In the absence of chronic pacing capabilities in S-ICDs, it is important to determine whether there is a need for pacing. In the single-chamber ICD population, only a minority of ICD patients actually require pacing or develop this need for pacing during follow-up [25]. Bradycardia pacing should be reserved for patients with a class I pacemaker indication such as patients with sinus node dysfunction or high-grade AV block who present with symptomatic bradycardia of chronotropic incompetence [26, 27]. While ATP provides the ability to terminate ventricular tachycardia without a shock, patients actually receiving ATP with longer therapy delays and higher cutoff rates were 4 and 8% respectively in the MADIT-RIT trial [28]. However, it is important to emphasize that ICD patients presenting with monomorphic ventricular tachycardia are best treated by medication, revascularization, or ablation.
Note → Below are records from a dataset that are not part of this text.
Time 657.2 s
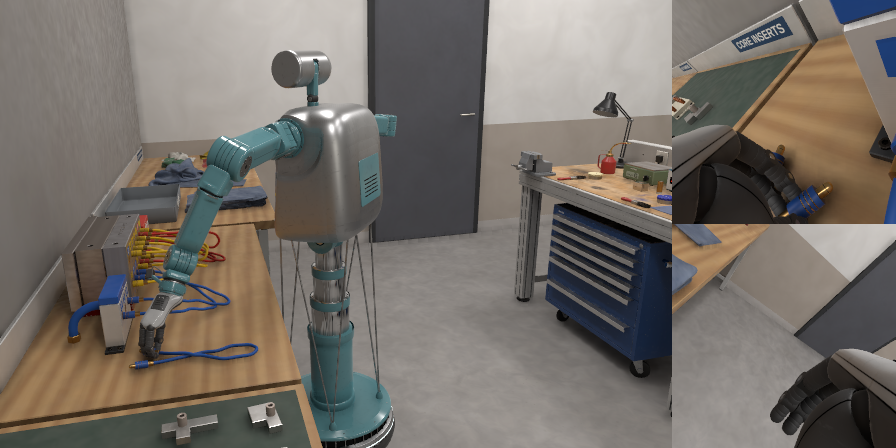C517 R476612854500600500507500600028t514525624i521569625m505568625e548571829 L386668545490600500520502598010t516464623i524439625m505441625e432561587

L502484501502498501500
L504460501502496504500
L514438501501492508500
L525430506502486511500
ATP is a modality to terminate ventricular arrhythmias but it does not treat the underlying disease or cause of arrhythmias. In the near future, an ATP-enabled leadless cardiac pacemaker (LCP) is expected and will make ATP delivery possible on demand by the S-ICD using conductive device-device communication between the S-ICD and LCP [29••].

Anesthesia

In contrast to TV-ICDs, approximately half of all S-ICD implants are performed under general anesthesia (GA), as it requires creation of a larger device pocket in a more innervated area. GA is not available in every center around the clock for device implants, is associated with higher costs, and may lead to hemodynamic derailment, especially in frail patients with cardiac comorbidities, such as low ejection fraction or aortic valve stenosis. Recently, Miller et al. and Droghetti et al. showed the use of regional truncal blocks, such as the serratus anterior and transverse thoracic plane block, can be used in combination with monitored anesthesia care (MAC) to achieve excellent pain control [30-32]. These developments may in time eliminate the need for GA.

Defibrillation Testing

The current guidelines recommend routine defibrillation or conversion testing (DFT) after every S-ICD implant [33]. The DFT is considered to be the ultimate test of optimal system positioning. Data from the EFFORTLESS and IDE studies have shown a high conversion rate during DFT for the S-ICD and that the first shock efficacy is similar to that of TV-ICDs [6], indicating that omitting DFT in S-ICD patients may be reasonable. However, during S-ICD implants, fluoroscopy is often not used and R-wave amplitude on the subcutaneous electrogram does not confirm adequate positioning. A computer modeling study has demonstrated that implant position and the presence of fat tissue under the can or coil of the device have both a large impact on the defibrillation threshold [34•]. Until evidence shows that S-ICD implantation without DFT is safe, it is recommended to routinely test every S-ICD implant without a contraindication. The recently started A Prospective Randomised Comparative trial of Subcutaneous Implantable Cardioverter-Defibrillator Implantation with and without Defibrillation Testing (PRAETORIAN-DFT) trial will randomize patients to a strategy in which patients are routinely tested versus not tested (ClinicalTrials.gov NCT03495297). In the non-testing arm of the study, the post-procedural chest x-ray will be used to assess S-ICD system positioning and generator replacement.

Conclusions

The S-ICD has proven to be a good alternative for TV-ICD implantation. With randomized data underway, the observational data demonstrates that the S-ICD is associated with reduced lead complications, but this has not yet resulted in a significant reduction in the total number of complication compared to TV-ICDs. Since the introduction of the S-ICD, important steps have been made to facilitate widespread adoption. New technologies such as a communicating leadless pacemaker with ATP capabilities and SMARTPASS for IAS reduction will make the S-ICD an even more attractive alternative, and new strategies for both anesthesia and defibrillation testing may soon reduce the logistical complexity of S-ICD implantation.